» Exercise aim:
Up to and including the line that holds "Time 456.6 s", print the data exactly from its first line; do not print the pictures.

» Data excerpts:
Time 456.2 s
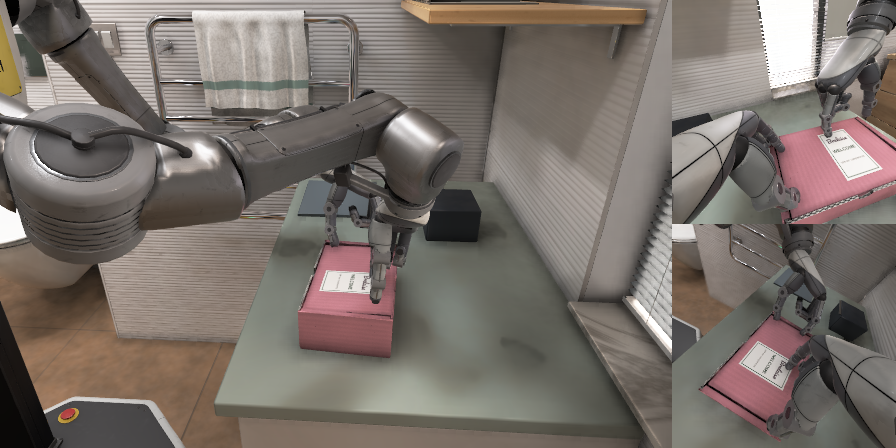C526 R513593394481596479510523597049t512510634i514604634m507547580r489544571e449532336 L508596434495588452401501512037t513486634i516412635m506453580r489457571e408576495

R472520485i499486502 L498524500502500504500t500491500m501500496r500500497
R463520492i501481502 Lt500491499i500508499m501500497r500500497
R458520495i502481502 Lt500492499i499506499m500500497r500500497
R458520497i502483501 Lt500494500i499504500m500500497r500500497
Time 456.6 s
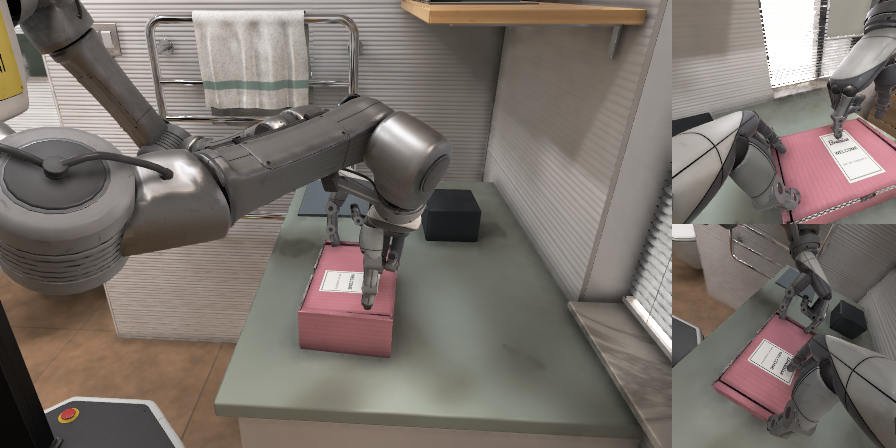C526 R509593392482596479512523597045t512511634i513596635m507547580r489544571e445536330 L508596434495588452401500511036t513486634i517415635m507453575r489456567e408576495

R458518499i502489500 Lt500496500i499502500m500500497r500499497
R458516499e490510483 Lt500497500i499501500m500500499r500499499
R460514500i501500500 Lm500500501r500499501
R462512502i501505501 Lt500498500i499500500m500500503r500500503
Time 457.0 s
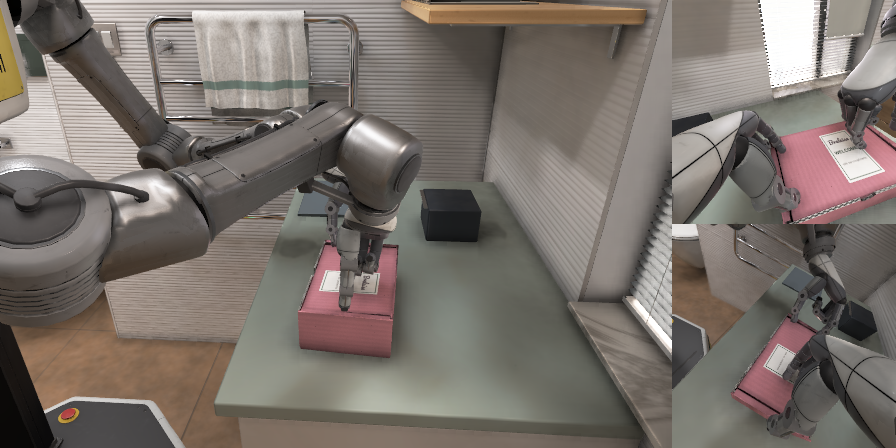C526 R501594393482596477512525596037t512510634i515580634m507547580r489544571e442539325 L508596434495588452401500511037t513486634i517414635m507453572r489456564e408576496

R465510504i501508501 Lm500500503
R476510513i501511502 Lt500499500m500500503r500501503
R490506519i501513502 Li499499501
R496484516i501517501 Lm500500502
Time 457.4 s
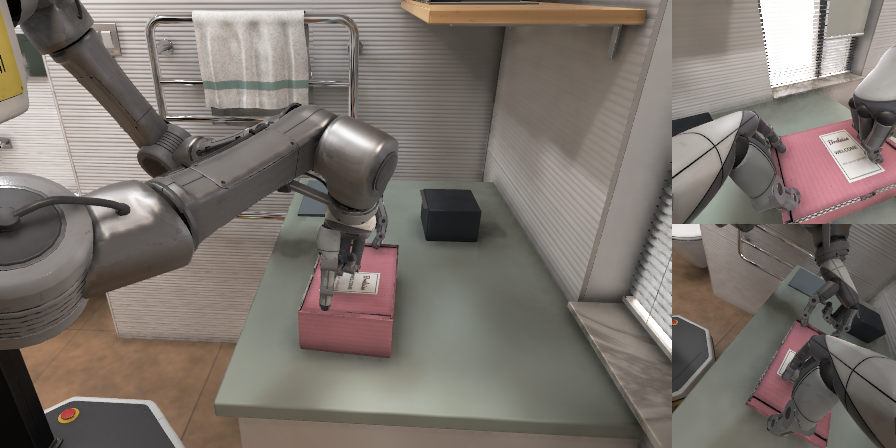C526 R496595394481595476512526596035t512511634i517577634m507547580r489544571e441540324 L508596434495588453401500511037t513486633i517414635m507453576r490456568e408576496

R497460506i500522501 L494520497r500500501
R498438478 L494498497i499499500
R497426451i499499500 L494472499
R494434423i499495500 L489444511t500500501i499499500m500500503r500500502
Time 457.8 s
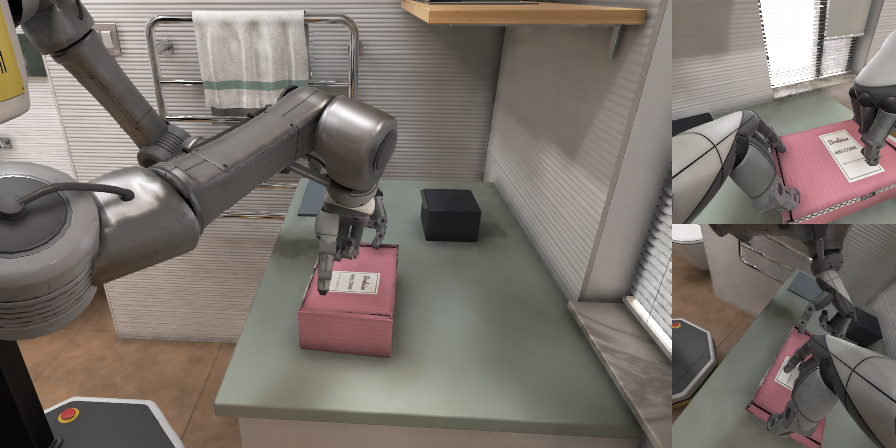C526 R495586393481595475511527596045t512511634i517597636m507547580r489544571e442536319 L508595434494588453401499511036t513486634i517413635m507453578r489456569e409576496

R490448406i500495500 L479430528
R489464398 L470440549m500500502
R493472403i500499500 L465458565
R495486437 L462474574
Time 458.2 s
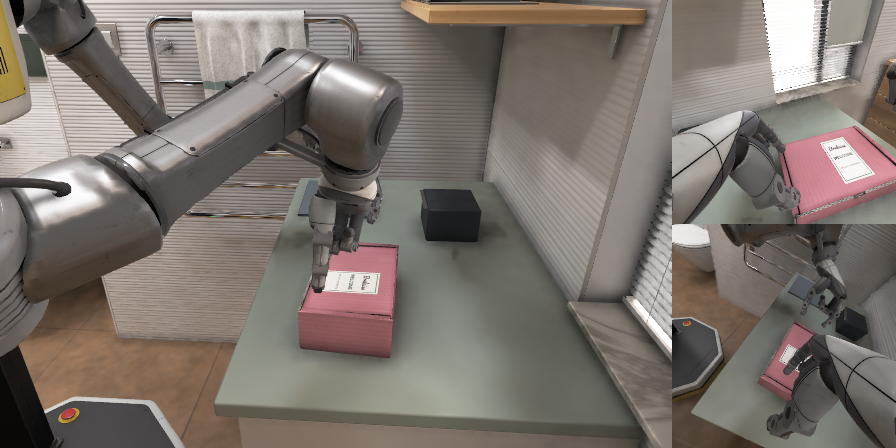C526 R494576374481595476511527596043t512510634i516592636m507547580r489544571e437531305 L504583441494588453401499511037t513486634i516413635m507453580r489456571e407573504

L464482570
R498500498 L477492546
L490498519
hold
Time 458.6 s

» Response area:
Time 456.2 s
C526 R513593394481596479510523597049t512510634i514604634m507547580r489544571e449532336 L508596434495588452401501512037t513486634i516412635m506453580r489457571e408576495

R472520485i499486502 L498524500502500504500t500491500m501500496r500500497
R463520492i501481502 Lt500491499i500508499m501500497r500500497
R458520495i502481502 Lt500492499i499506499m500500497r500500497
R458520497i502483501 Lt500494500i499504500m500500497r500500497
Time 456.6 s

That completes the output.